I sigh. Under-the-counter Pepsi has found its way to me once again. The task isn’t demanding and I do enjoy working with breasts so I go ahead and accept her deal despite my complete lack of interest in soda pop. My efforts are rewarded as promised when a Pepsi Bottling Company truck pulls up and delivers unto me an unholy quantity of Pepsi, Diet Pepsi, and Pepsi Max. Seven days later, figuring I must have made a dent in the supply, the truck returns and uploads half a dozen more stacks of 24-can flats. “See you next week!” calls the delivery man cheerfully.
So now I am drowning in a mountain of contraband soda.
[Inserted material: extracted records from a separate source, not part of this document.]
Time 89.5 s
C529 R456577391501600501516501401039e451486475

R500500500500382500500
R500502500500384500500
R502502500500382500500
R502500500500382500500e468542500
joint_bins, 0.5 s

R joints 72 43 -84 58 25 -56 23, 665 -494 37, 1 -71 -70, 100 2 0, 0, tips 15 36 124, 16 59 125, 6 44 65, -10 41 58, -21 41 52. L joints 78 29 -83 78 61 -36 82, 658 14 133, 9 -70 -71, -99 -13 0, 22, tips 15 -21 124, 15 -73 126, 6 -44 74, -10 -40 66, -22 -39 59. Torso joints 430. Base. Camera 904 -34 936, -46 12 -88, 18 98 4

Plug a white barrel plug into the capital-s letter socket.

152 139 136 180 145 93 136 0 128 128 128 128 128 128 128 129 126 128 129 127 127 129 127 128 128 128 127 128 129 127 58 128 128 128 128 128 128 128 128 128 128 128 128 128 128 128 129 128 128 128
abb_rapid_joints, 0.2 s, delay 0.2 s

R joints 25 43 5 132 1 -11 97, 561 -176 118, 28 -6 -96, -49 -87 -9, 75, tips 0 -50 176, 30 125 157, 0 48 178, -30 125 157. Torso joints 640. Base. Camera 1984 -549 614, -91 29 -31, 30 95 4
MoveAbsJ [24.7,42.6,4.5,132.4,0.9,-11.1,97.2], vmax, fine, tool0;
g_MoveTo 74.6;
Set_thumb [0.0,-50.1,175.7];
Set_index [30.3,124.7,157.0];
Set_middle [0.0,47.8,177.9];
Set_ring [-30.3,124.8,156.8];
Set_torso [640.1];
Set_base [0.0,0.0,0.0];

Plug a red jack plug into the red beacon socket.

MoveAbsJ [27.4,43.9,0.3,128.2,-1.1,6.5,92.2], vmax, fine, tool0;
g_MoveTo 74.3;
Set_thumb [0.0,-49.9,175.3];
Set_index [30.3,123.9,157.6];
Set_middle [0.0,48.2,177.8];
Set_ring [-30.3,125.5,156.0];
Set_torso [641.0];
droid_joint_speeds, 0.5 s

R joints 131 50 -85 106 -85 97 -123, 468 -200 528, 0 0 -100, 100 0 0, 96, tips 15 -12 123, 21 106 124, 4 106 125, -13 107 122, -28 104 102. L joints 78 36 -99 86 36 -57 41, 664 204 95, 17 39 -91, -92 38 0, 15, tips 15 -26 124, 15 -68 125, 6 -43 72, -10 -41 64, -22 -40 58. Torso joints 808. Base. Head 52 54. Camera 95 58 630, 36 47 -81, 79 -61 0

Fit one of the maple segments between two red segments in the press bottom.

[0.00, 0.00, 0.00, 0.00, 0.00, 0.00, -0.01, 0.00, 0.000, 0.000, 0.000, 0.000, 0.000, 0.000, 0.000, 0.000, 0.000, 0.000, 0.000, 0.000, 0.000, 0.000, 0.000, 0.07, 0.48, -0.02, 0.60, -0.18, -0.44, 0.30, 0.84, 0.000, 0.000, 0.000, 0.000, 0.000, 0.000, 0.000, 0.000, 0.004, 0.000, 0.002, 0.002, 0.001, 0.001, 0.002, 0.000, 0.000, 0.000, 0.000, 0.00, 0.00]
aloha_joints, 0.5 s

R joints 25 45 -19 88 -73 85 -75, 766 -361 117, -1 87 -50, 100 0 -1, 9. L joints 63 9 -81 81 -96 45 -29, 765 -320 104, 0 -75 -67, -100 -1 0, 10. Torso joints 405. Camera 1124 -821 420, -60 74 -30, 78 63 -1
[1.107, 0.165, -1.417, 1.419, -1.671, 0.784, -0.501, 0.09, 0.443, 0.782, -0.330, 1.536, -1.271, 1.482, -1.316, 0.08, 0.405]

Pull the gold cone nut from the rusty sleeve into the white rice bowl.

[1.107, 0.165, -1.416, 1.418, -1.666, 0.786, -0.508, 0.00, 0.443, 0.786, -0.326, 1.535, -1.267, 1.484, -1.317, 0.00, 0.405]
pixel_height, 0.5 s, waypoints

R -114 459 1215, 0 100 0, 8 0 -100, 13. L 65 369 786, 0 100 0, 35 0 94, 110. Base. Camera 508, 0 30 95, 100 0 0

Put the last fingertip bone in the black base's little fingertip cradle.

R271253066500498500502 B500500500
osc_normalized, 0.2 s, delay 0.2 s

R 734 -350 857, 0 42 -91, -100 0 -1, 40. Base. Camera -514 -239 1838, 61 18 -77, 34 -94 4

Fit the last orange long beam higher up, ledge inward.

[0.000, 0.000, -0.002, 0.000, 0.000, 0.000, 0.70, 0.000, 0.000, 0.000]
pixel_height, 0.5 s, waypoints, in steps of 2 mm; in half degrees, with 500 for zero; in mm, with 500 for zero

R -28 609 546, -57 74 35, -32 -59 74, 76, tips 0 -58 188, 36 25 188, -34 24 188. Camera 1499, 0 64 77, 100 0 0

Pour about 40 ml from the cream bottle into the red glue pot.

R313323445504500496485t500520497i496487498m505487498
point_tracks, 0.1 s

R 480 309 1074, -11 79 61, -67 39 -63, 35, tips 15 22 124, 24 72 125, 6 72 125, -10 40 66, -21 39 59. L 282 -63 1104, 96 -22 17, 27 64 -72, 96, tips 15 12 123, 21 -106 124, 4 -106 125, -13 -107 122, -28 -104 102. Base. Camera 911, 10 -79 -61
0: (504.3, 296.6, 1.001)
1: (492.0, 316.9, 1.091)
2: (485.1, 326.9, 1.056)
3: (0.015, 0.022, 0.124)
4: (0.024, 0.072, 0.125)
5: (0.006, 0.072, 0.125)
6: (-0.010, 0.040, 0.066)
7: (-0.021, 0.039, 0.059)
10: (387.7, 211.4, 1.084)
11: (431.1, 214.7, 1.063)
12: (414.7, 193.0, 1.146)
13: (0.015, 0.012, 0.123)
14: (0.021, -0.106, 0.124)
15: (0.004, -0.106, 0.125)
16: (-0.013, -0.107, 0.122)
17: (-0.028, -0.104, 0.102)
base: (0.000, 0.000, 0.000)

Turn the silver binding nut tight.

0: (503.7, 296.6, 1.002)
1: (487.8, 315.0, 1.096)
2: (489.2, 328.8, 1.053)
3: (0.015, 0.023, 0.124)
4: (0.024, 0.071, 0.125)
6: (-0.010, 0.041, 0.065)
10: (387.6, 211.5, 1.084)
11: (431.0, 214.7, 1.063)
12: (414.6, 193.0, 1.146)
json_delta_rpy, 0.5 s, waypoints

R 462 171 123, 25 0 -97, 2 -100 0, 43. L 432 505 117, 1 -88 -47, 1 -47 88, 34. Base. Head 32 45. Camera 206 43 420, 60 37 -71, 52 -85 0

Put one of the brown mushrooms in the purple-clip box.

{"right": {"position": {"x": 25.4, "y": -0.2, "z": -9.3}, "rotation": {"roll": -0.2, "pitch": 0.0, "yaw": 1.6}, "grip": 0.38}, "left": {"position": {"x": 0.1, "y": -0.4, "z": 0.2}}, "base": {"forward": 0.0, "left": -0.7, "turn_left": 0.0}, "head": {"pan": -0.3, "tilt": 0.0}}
Fucking cancer.
This week I discover that ScienceBlogs, a well-respected and widely-read blogging collective supported by Seed Magazine, has decided the trust it has garnered over the past few years of editorially unfettered hard-science reporting and discussion is entirely disposable by offering a platform to PepsiCo to pontificate on nutrition from the point of view of a multinational corporation selling ass-fat in a can.
Twice burned, thrice shy: I now associate the sight of Pepsi with the smell of a rat.
I fear for ScienceBlogs, one of my favourite waystations of critical thinking and science information on the Internet. Many of its A-list bloggers spend an inordinate amount of time fighting off baseless accusations of being “corporate shills” – defenses which may now sound a little bit more hollow now that they are peers with an obvious corporate mouthpiece. (In defense of the decision, the Guardian has printed a letter from Seed editor Adam Bly here.)
I’m now beginning to suspect that my portrayal of PepsiCo in my science-fiction novella Welcome to Mars! may have been more prescient than I’d been aware at the time.
Ah, Pepsi: my personal omen of corruption.
No Coke; Pepsi.
And to think, before reading your story, the most sinister association I had made with Pepsi was Michael Jackson and his sequined glove.
More stories like this, please. Wonderful.
My personal omen of corruption is General Electric, so your story seems fairly familiar to me.
Great stuff, as usual, CBB. I’m still laughing at the image of the Pepsi truck pulling up to your door. Not laughing *at* you, of course.
Ah, a breath of fresh Cheeseburger. Thanks for the Pepsi.
Dear all,
Forgive the lateness of my reply. If I knew what I could do to grab a hold of my life and thrash it until it gives me time to proper writing and commenting, I’d jump at in. In the meantime I’m left to catch as catch can.
Hopefully more will be forthcoming from me soon. I’m working it!